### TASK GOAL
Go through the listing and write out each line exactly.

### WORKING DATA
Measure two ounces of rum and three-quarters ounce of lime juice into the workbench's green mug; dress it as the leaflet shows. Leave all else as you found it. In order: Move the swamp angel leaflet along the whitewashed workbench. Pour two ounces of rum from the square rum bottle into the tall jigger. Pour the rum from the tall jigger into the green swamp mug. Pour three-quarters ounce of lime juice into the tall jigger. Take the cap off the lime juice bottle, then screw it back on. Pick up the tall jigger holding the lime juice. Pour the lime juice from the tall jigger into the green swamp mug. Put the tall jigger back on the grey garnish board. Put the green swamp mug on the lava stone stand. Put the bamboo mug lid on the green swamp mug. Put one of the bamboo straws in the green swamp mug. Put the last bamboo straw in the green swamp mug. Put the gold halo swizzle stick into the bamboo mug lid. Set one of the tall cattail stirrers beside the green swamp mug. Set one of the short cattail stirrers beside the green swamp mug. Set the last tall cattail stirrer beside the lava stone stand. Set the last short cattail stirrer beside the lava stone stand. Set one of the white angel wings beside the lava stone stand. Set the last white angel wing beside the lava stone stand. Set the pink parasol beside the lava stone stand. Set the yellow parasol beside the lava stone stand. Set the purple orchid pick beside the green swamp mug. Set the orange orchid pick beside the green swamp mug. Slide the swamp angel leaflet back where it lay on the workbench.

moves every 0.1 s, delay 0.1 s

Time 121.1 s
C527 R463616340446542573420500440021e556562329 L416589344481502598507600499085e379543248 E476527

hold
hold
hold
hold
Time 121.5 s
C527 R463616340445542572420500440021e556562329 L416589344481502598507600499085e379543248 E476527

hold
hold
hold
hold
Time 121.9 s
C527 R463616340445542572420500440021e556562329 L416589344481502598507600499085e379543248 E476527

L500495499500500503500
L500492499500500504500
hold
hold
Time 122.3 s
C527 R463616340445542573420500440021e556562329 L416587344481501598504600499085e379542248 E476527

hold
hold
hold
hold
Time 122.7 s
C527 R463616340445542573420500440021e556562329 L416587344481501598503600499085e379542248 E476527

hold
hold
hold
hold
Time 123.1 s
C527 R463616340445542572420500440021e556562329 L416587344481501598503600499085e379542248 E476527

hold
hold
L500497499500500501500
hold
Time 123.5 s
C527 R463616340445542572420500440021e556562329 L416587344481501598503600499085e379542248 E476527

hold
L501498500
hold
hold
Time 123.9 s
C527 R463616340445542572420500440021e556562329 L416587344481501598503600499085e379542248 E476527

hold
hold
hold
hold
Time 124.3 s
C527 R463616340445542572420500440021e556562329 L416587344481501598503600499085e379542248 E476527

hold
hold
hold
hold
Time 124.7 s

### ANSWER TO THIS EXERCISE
Measure two ounces of rum and three-quarters ounce of lime juice into the workbench's green mug; dress it as the leaflet shows. Leave all else as you found it. In order: Move the swamp angel leaflet along the whitewashed workbench. Pour two ounces of rum from the square rum bottle into the tall jigger. Pour the rum from the tall jigger into the green swamp mug. Pour three-quarters ounce of lime juice into the tall jigger. Take the cap off the lime juice bottle, then screw it back on. Pick up the tall jigger holding the lime juice. Pour the lime juice from the tall jigger into the green swamp mug. Put the tall jigger back on the grey garnish board. Put the green swamp mug on the lava stone stand. Put the bamboo mug lid on the green swamp mug. Put one of the bamboo straws in the green swamp mug. Put the last bamboo straw in the green swamp mug. Put the gold halo swizzle stick into the bamboo mug lid. Set one of the tall cattail stirrers beside the green swamp mug. Set one of the short cattail stirrers beside the green swamp mug. Set the last tall cattail stirrer beside the lava stone stand. Set the last short cattail stirrer beside the lava stone stand. Set one of the white angel wings beside the lava stone stand. Set the last white angel wing beside the lava stone stand. Set the pink parasol beside the lava stone stand. Set the yellow parasol beside the lava stone stand. Set the purple orchid pick beside the green swamp mug. Set the orange orchid pick beside the green swamp mug. Slide the swamp angel leaflet back where it lay on the workbench.

moves every 0.1 s, delay 0.1 s

Time 121.1 s
C527 R463616340446542573420500440021e556562329 L416589344481502598507600499085e379543248 E476527

hold
hold
hold
hold
Time 121.5 s
C527 R463616340445542572420500440021e556562329 L416589344481502598507600499085e379543248 E476527

hold
hold
hold
hold
Time 121.9 s
C527 R463616340445542572420500440021e556562329 L416589344481502598507600499085e379543248 E476527

L500495499500500503500
L500492499500500504500
hold
hold
Time 122.3 s
C527 R463616340445542573420500440021e556562329 L416587344481501598504600499085e379542248 E476527

hold
hold
hold
hold
Time 122.7 s
C527 R463616340445542573420500440021e556562329 L416587344481501598503600499085e379542248 E476527

hold
hold
hold
hold
Time 123.1 s
C527 R463616340445542572420500440021e556562329 L416587344481501598503600499085e379542248 E476527

hold
hold
L500497499500500501500
hold
Time 123.5 s
C527 R463616340445542572420500440021e556562329 L416587344481501598503600499085e379542248 E476527

hold
L501498500
hold
hold
Time 123.9 s
C527 R463616340445542572420500440021e556562329 L416587344481501598503600499085e379542248 E476527

hold
hold
hold
hold
Time 124.3 s
C527 R463616340445542572420500440021e556562329 L416587344481501598503600499085e379542248 E476527

hold
hold
hold
hold
Time 124.7 s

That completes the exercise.